Сегодня мой день рождения, и Сельма, как всегда, не забыла: с утренней почтой пришел ее презент – десять центов, аккуратно завернутые в туалетную бумагу. И по возрасту, и по стажу Сельма – мой самый старый друг; восемьдесят три года она прожила в одном и том же алабамском городке; скрюченная старушка с сухой пепельной кожей и живыми глазами под длинными веками, она сорок семь лет проработала кухаркой в доме у трех моих теток. Но теперь, когда их уже нет на свете, она переехала на ферму к дочери, чтобы посидеть спокойно, по ее словам, и дать себе отдых. Но к подарку было приложено что-то вроде письма, и в нем говорилось, что теперь она в любой день может приехать на автобусе в этот «аграменный город». Это ничего не значит, она не приедет; но угрожает этим – не помню, с каких пор. Летом, перед тем как я увидел Нью-Йорк впервые, мы, бывало, сидели на кухне и разговаривали, и голоса наши лениво плыли целыми днями; а говорили мы больше всего о городе, куда я скоро уеду. В ее представлении, там не было ни деревьев, ни цветов, и она слышала, будто большинство народу там живет под землей, а кто не под землей, те – в небе. Кроме того, там не было «питательной еды», ни хорошей фасоли лима, ни вигны, ни окры, ни ямса, ни колбасы, как у нас. И холодно, говорила она, укатишь туда, в холодную страну, нос отморозишь, вернешься без носа – вот так-то, милый.

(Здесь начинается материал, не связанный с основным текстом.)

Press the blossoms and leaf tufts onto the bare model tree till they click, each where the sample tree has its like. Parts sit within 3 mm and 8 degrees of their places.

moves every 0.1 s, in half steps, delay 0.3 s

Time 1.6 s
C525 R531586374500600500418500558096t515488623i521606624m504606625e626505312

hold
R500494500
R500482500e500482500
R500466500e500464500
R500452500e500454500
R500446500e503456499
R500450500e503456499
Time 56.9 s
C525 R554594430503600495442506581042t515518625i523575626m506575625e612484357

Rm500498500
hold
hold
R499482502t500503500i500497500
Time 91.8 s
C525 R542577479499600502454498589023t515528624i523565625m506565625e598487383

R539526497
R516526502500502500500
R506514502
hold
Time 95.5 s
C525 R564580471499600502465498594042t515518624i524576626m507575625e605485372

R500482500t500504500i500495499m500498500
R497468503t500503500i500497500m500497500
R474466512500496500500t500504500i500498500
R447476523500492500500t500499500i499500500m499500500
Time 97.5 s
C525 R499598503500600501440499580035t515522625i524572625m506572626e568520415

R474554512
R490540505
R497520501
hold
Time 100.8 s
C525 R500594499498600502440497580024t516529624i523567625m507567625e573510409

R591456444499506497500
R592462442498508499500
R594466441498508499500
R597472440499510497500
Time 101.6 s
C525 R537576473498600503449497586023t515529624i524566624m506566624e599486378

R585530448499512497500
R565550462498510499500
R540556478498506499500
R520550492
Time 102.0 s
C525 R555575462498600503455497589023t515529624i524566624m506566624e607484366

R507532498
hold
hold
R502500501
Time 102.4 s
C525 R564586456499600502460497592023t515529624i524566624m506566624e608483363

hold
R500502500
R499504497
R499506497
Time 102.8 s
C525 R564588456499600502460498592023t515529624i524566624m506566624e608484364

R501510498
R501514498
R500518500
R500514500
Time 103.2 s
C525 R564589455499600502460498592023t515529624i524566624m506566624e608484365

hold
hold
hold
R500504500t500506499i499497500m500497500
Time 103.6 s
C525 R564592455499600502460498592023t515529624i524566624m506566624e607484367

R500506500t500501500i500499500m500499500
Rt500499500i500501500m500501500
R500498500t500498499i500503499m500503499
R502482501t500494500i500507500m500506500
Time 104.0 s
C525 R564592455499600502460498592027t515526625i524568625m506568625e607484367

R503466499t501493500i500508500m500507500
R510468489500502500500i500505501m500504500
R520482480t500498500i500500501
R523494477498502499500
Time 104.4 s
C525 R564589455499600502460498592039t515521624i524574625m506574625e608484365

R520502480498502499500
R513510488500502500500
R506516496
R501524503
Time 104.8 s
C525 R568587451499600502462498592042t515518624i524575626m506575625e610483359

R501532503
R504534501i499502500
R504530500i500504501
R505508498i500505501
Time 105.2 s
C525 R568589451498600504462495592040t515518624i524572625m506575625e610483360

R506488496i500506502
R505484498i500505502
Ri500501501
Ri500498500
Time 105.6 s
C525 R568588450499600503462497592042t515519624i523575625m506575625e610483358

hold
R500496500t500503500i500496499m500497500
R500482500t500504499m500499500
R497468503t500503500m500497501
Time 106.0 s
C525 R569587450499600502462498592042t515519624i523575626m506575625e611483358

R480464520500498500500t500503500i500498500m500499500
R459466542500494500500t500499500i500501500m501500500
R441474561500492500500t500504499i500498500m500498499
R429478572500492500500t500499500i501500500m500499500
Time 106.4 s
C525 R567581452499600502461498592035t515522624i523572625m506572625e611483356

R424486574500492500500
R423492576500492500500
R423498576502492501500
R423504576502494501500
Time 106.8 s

Но потом миссис Бобби Ли Кеттл принесла слайды Нью-Йорка, и после этого Сельма стала говорить подругам, что, когда я поеду на север, она поедет со мной. Наш город вдруг показался ей маленьким и убогим. И мои тетки купили ей билет в оба конца с идеей, что она поедет со мной туда и сразу вернется. Все было прекрасно, пока мы не добрались до автостанции; а там Сельма стала плакать и говорить, что она не может ехать, что она умрет так далеко от дома.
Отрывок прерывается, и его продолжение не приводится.